No entanto, os dados divulgados desde a última reunião do conselho mostraram sinais convincentes de arrefecimento dos preços, com o IPCA de maio desacelerando muito mais do que o esperado, enquanto as expectativas de inflação no boletim semanal Focus diminuíram. O desenvolvimento subseqüentemente aumentou as apostas entre os economistas de que o BC em breve iniciará um ciclo de corte de juros, possivelmente já na próxima reunião.

“Dada a queda acelerada da inflação, que colocou a taxa de 12 meses na faixa superior da meta, a probabilidade de corte de juros para este ano é crescente, embora o ciclo de flexibilização deva ser amenizado para que o banco central saia da a porta se abre para que possamos ver e esperar conforme as condições se desenvolvam”, disse Alfredo Coutiño, diretor da Moody’s Analytics para a América Latina.

Vinte dos 40 especialistas que responderam a uma pergunta complementar da Reuters disseram que o primeiro corte do banco central nos custos de empréstimos ocorreria em agosto. Destes, 13 esperam redução de 0,25 ponto percentual e três esperam reajuste mais intenso de 0,50 ponto. Três outros entrevistados não especificaram o tamanho do lançamento, enquanto um disse que foi dividido igualmente entre 0,25 e 0,50 pontos.

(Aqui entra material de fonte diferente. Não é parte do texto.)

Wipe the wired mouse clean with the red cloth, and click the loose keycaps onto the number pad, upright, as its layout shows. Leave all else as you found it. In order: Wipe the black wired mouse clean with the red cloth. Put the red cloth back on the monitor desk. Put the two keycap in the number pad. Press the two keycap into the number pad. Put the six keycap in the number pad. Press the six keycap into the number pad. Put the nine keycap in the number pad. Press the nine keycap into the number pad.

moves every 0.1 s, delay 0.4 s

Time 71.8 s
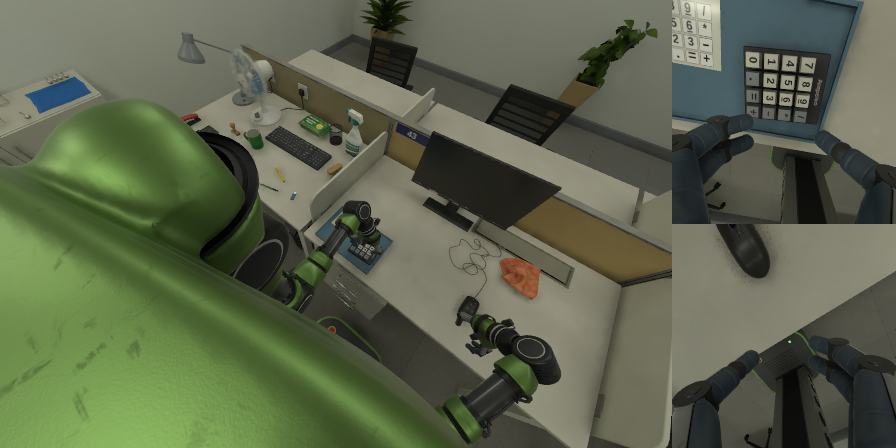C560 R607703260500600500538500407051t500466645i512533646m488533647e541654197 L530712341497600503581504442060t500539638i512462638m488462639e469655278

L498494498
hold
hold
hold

Parcela significativa dos economistas ouvidos pela pergunta complementar, 16 de 40, espera um corte um pouco mais tarde, na reunião do Copom de setembro. Nove deles esperam queda dos juros em 0,50 ponto percentual, seis apostam em queda de 0,25 ponto e um não indicou a intensidade do movimento.

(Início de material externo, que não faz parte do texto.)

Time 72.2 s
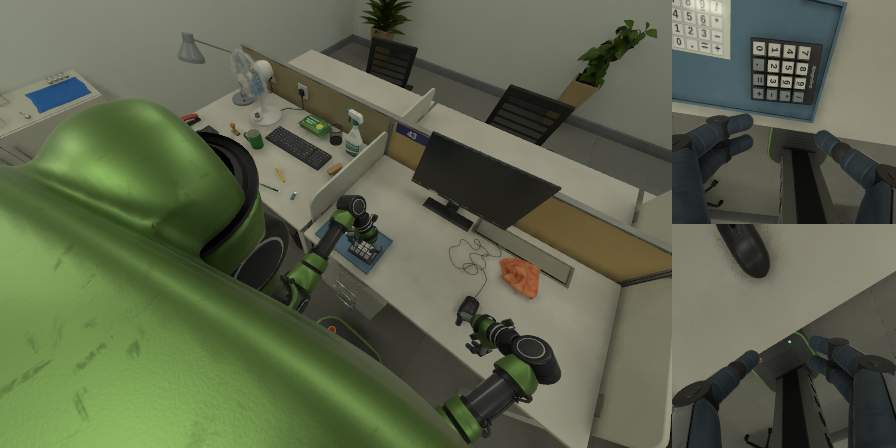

“A nosso ver, o alívio das pressões inflacionárias e uma decisão prudente sobre o regime de metas de inflação permitirão ao Copom antecipar o ciclo de flexibilização e cortar a taxa básica de juros em 25 pontos base em setembro, seguido de dois cortes de 50 pontos base. pontos, um em novembro e outro em dezembro, levando a taxa Selic a 12,50% ao final de 2023″, disse Mário Mesquita, economista-chefe do Itaú (BVMF: ).

A próxima decisão de política monetária do BC ocorre cerca de uma semana antes da reunião em que o Conselho Monetário Nacional (CMN) deve definir a meta de inflação para 2026. BC Roberto Campos Neto, o mercado especulava sobre a possibilidade de o CMN determinar que o BC persiga uma meta de inflação sem data definida. Atualmente, a autoarquia trabalha com uma meta por ano civil.

O centro da meta oficial para a inflação em 2023 é de 3,25% e para 2024 é de 3,00%, cada vez com uma faixa de tolerância de 1,5 ponto percentual para mais ou para menos.

Entre os fatores que podem influenciar futuras decisões de política monetária, alguns participantes do mercado também apontaram a melhora da perspectiva do rating do Brasil pela agência S&P de “estável” para “positiva”.

“A decisão da S&P também pode ajudar a ancorar novamente as expectativas de inflação e fortalecer ainda mais o argumento para cortes de juros anteriores”, disse o Citi em nota aos clientes.

A expectativa média dos economistas ouvidos pela Reuters até o final de 2023 é de que a Selic permaneça em 12,25% ao ano. A projeção para o final de 2024 é de taxa de juros de 9,50%. As projeções diferem um pouco das estimativas do último boletim Focus, que calculava a taxa Selic em 12,50% no final deste ano e em 10,00% no final do ano que vem.